Wednesday, October 21, 2020

5 Culvert once doomed, now a relic resurrected

By Mark Frost, Chronicle Editor

In 1984 it was listed on the National Register of Historic Places, but Dr. Ferguson’s long-ago office building at 5 Culvert Street in Glens Falls, just off Warren Street, was doomed in 2017.

The City of Glens Falls, which took ownership in 2014 for non-payment of taxes, wanted to seek bids to demolish it. A wall had given way, the interior was gutted, the building seemed about to collapse.

But a little outcry arose (triggered in part by downtown redeveloper Eric Unkauf, seen in left photo with beard) calling for preservation of the tiny (800 square-foot) Second Empire-style building that dates approximately to 1870.

Doomed historic bldg. saved; now fully renovated. Two years ago Glens Falls sought to demolish the historic former doctor’s office at 5 Culvert Street that dates from the 1870s. Engineer Darren Tracy came to the rescue and bought it for one dollar. Now his restoration is done.
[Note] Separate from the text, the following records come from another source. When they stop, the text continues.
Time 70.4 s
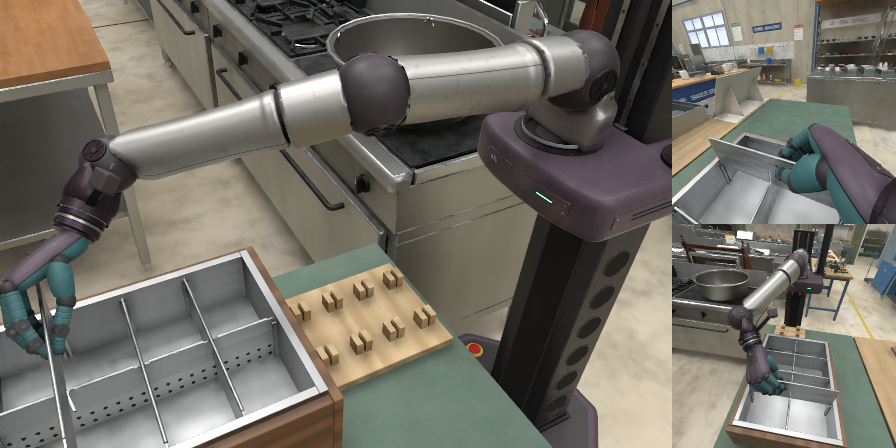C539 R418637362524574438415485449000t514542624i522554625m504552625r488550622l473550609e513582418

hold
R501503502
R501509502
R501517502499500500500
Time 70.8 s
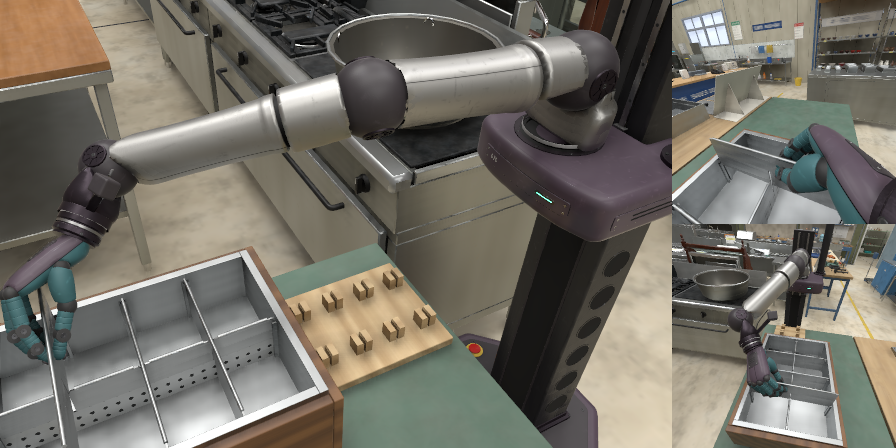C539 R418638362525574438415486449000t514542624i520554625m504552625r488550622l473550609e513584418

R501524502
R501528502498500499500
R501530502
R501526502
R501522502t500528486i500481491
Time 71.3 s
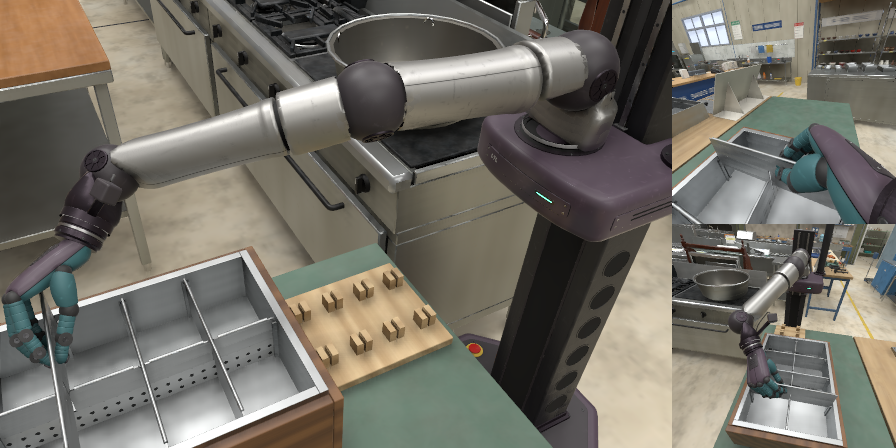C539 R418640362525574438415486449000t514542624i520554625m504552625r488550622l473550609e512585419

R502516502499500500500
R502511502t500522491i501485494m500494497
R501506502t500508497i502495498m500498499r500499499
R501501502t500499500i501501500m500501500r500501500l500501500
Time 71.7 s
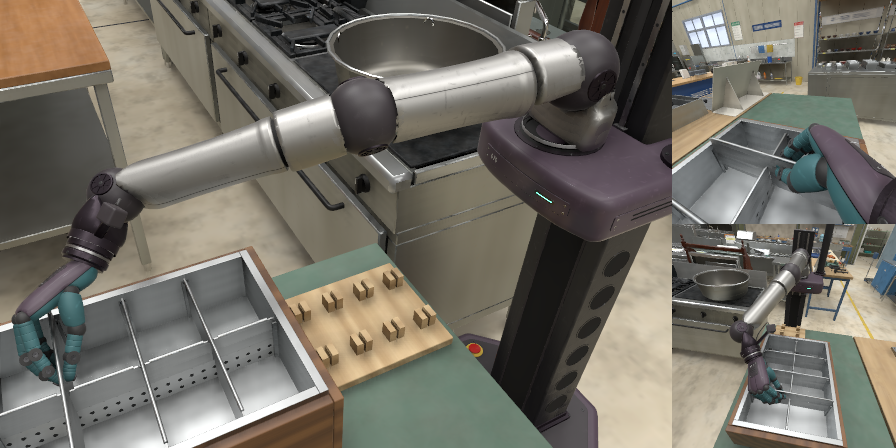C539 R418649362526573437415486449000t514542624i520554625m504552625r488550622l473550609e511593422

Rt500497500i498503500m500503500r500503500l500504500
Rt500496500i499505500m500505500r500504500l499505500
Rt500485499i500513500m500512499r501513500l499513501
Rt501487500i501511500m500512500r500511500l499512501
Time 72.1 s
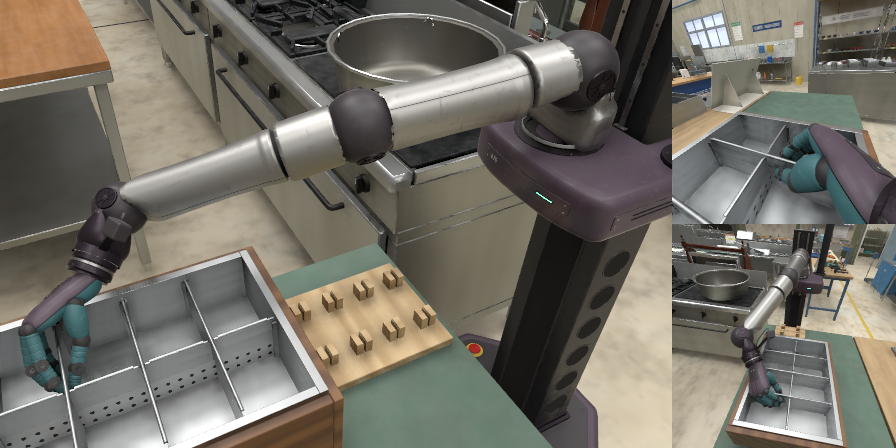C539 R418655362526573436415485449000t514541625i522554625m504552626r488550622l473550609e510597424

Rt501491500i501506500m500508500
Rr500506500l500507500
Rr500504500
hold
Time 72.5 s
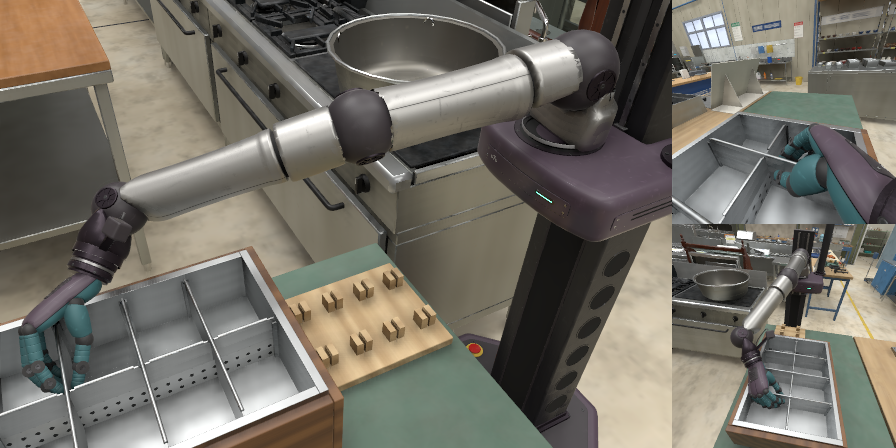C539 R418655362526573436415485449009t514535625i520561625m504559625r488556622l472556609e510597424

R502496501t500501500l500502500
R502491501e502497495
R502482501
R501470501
Adirondack Architectural Heritage’s Mary Cirbus put the word out of its plight, which is how Saratoga engineer/builder Darren Tracy got wind of it.

Winter was coming. The mayor and Common Council were hot to pull the trigger. Mr. Tracy jumped in with both feet.

“My wife and I have extensive experience renovating older buildings over the last 25 years. We have renovated condemned buildings, one of which we personally listed on the National Register of Historic Places — Hubbard Hall, Elizabethtown, NY,” Mr. Tracy wrote to the Common Council.

“I’m pretty certain that we can pull this off,” Mr. Tracy told Mayor Diamond and Council members the next week in person. The City sold Mr. Tracy the building for $1.

He immediately erected a platform over the entire building to keep out the water and snow and prevent possible collapse. It was five months before the start of the rebuild, which took more than a year.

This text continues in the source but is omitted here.